If you’ve spent any time in the cybersecurity sector, the chances are good that you’ve at least heard of Ilya Sachkov. As the founder of Group-IB, one of the top cybersecurity companies in Russia, he’s historically been something of a darling in the Russian cybersecurity sector. That’s why it was such a shock to learn that late last month, he’d been arrested on charges of treason.
Reuters reports that an unnamed source cited by Russian state news agency TASS claimed that Sachkov was accused of working with foreign intelligence services, resulting in direct harm to Russia’s national interests. Both Sachkov and Group-IB have denied the charges but offered no further comment. Group-IB’s offices were searched at the same time as Sachkov was arrested.
From where we’re standing, this arrest is concerning for multiple reasons.
First is the fact that Sachkov and his firm were known for working with some of the highest-security agencies in the world. And not just in Russia, where they provided their services to banks and Russia’s Ministry of Internal Affairs. With a focus on high-tech crimes and digital fraud, Group-IB was even known to work with Interpol, assisting them in bringing down cybercriminals around the world.
In addition to being known in the cybersecurity sector for founding Group-IB at only 17 years old, Sachkov also worked as a global commissioner for the Global Commission on the Stability of Cyberspace. It would therefore make little sense for Sachkov to put his reputation at risk by engaging in cyberespionage. That leaves two possibilities.

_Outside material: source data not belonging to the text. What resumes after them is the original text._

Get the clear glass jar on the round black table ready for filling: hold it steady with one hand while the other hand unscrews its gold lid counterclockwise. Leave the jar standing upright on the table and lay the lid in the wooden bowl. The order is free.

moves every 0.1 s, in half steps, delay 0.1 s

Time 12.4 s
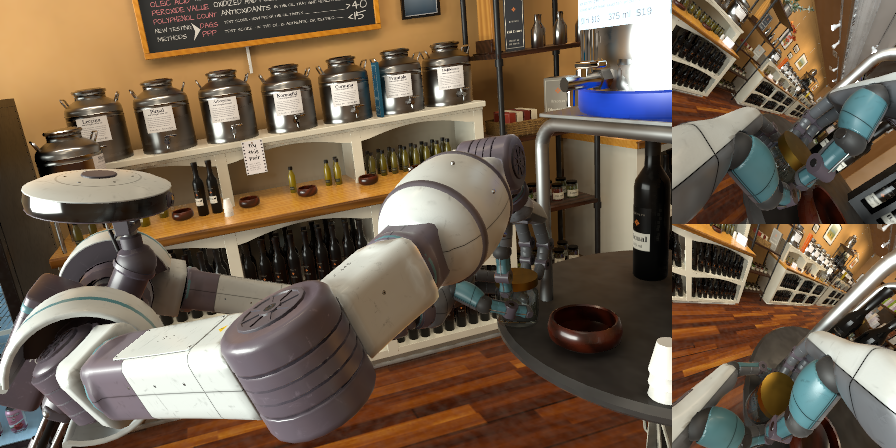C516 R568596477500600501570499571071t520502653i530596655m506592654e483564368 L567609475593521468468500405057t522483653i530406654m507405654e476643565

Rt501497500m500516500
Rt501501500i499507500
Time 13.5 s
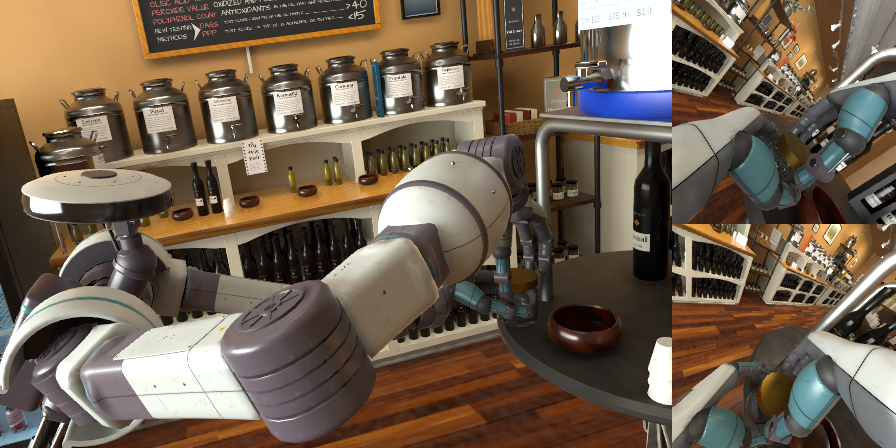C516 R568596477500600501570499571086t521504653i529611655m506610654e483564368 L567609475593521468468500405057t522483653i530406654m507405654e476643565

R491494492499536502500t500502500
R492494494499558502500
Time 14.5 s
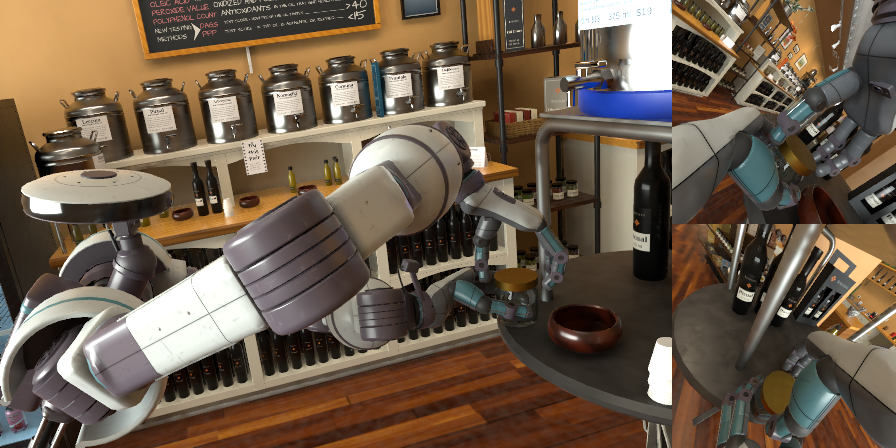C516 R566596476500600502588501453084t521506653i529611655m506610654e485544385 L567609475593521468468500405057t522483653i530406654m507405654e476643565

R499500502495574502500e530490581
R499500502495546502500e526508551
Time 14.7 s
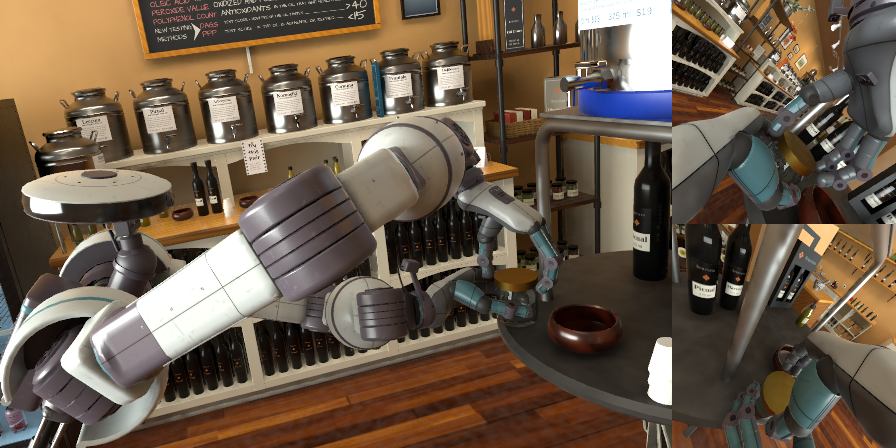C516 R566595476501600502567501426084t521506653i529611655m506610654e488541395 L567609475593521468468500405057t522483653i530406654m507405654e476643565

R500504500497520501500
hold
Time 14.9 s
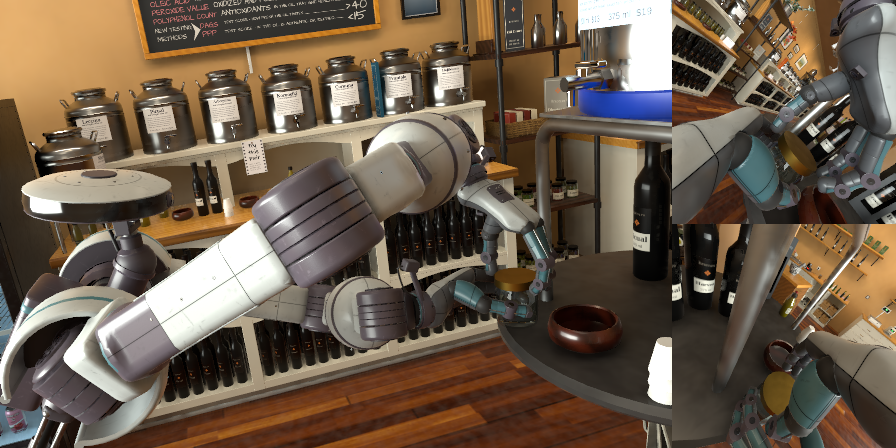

The first is that this is a misunderstanding. Perhaps whatever source fingered Sachkov as a bad actor was mistaken. Perhaps it was a rival looking to push Group-IB to the side.
Alternatively, it could be that as part of its operations, Group-IB ended up having to protect one of its clients from the actions of state-sponsored actors. Russia is one of the many nation-states suspected to engage in cyber espionage, with its black hats allegedly responsible for multiple major cyber incidents over the past several years.
Coupled with the fact that as reported by Tech Target’s Search Security blog, Group-IB relocated to Singapore in 2018 in an effort to expand its client base internationally, and a rather unpleasant picture begins to form.
It’s important to emphasize that this is all hearsay, mind you. We have no way of knowing what actually happened or what Sachkov actually did. But it’s not as though there’s no history of governments interfering in the operations of cybersecurity firms, particularly if they have a vested interest in any of the firm’s clients.
Ultimately, all we can do is hope that Sachkov’s treason charges, if they aren’t legitimate, are dropped — because otherwise, it could set a very troubling precedent.